SURGeLLM Workshop at ACL 2026, Best Paper Award · Paper Code Slides

Problem

Text-to-SQL-based table reasoning depends on schema linking: mapping the question's terms to the table's column headers. This fails when the two differ on the surface even while meaning the same thing. If a table's column is named gross but the question asks about earnings, the model anchors on the question's vocabulary and generates SQL over an earnings column that does not exist, producing a query that cannot execute at all. We observed this same failure pattern consistently across multiple models, which pointed away from a model-capability explanation. Our diagnosis: the pipeline itself processes the table's structural information and the question's contextual information separately, so nothing in the design ever forces the two to meet.

Approach

The framework draws on Kintsch's Construction–Integration model of human text comprehension, which describes understanding in two phases: first constructing all plausible meaning representations independent of context (reading bank, both "financial institution" and "riverbank" activate), then integrating with context to reinforce the fitting meaning and suppress the rest. TabBridge maps this two-phase structure onto table reasoning.
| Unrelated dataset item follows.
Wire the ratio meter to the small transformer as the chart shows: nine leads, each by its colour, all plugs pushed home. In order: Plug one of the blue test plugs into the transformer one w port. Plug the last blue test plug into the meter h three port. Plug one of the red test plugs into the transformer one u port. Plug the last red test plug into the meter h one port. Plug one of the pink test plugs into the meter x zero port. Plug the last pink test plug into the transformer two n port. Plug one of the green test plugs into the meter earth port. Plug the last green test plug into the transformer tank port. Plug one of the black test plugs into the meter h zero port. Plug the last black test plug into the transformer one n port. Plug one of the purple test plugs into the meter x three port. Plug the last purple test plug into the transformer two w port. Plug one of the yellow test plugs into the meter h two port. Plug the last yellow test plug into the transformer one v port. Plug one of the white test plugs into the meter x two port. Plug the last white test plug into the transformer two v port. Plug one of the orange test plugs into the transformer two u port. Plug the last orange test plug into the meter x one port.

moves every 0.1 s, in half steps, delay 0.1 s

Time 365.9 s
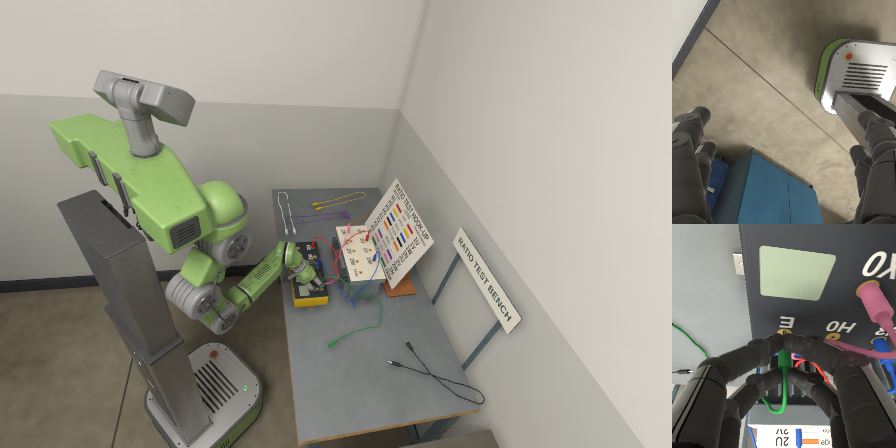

Stage 1: Structural Encoding. Without seeing any question, the model interprets the table and encodes its information into TabSpec, a textual specification of the table's structure and semantics. To verify that TabSpec faithfully captures the table, we designed reconstruction-based evaluation: a model regenerates the table from the TabSpec alone, and the reconstruction is scored against the source on Header Exact Match and Cell Similarity. This validates structural fidelity before TabSpec is ever used downstream.

Stage 2: Contextual Reasoning. Given a question, the model generates SQL grounded in the TabSpec, resolving the question's context to headers that actually exist; earnings now finds gross.

Results

73.94% on WikiTableQuestions, a +5.3pp improvement over prior SOTA, where SQL-only approaches reach around 50%. Performance was comparable to SOTA on TabFact and FeTaQA. Across open-source models, TabBridge delivered consistent gains of roughly 10–20%. Since WTQ uses raw, unnormalized tables, the results also indicate the approach handles non-standardized table formats.

Limitations. Structure–context alignment succeeded, but SQL generation itself remains a bottleneck: cases exist where the correct header is identified yet the generated SQL is still wrong, pointing to SQL generation quality as the next problem.

This work builds on three earlier studies on LLM table interpretation: few-shot prompting with data augmentation (HCLT 2024), least-to-most prompting (KICS 2025), and open- vs. closed-source model comparison (ISIS 2025). The model comparisons from this line of work also led to an open-source tool for running and comparing these approaches directly on local LLMs via Ollama.